- Born: 7 July 1966 (age 59) Tunisia
- Occupation: Businessman
- Parent: Hédi Bouchamaoui
- Relatives: Wided Bouchamaoui (sister)

= Tarek Bouchamaoui =

Tunisian businessman and association football personality

Tarek Bouchamaoui (born 7 July 1966) is a Tunisian businessman and football personality, member of the FIFA Council, member of the executive committee of the Confederation of African Football (CAF), and was head of CAF's referees committee from 2011 to 2013.

Bouchamaoui has been a FIFA Council member since 2015.

==Early life==
His grandfather, Ahmed, started a civil engineering company. His father took over part of the firm and it became Hédi Bouchamaoui & Sons, which specializes in oil, textile and other industry.

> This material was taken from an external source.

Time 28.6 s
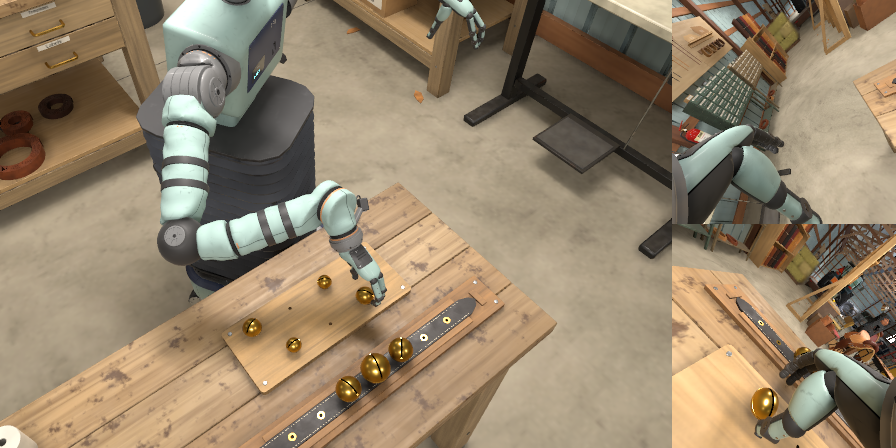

His sister, Wided Bouchamaoui, is a prominent businesswoman.

==Career==
Bouchamaoui is the managing director of HBS International, an oil company based in Egypt. He is also a shareholder and board of directors member of several companies and private equity funds, including HBG Holding, a holding company based in Tunisia.

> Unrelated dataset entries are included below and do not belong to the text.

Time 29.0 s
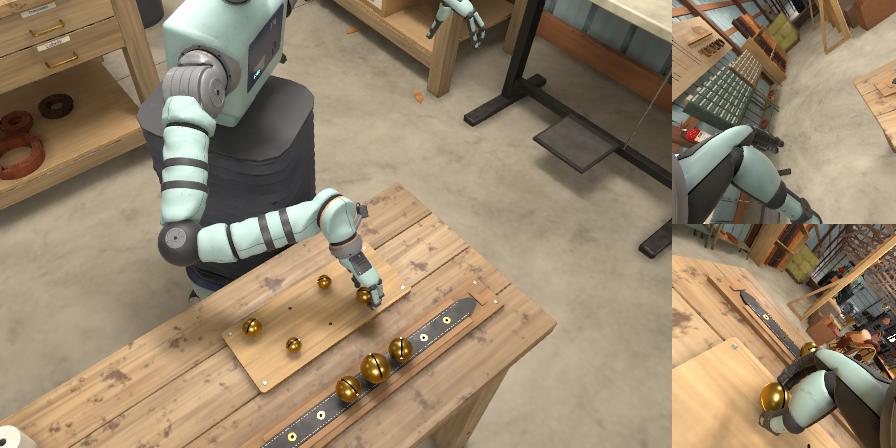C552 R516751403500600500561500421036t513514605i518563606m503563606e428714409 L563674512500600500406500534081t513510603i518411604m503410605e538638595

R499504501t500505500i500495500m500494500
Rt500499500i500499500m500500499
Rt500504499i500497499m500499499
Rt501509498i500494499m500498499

Strongly involved in football activities, he has been a member of the FIFA Council since 2015 and the CAF (Confederation of African Football) executive committee since 2011.

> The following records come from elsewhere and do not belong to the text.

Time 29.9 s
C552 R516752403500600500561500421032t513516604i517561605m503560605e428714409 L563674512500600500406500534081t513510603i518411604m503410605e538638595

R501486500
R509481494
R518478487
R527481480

He was closely allied to Tunisia's former president, Ben Ali, and one of those named as using HSBC's private bank tax evasion schemes in Switzerland, although never charged with any offence. Jeune Afrique reported that the Swiss Leaks investigation revealed that Bouchamaoui had over 43 million Euros in an HSBC bank account. In addition, he had three business accounts as well, two of which were accounts of a subsidiary of his family group, Hédi Bouchamaoui and Sons (HBS International Ltd), and all three accounts related to companies registered in the Bahamas.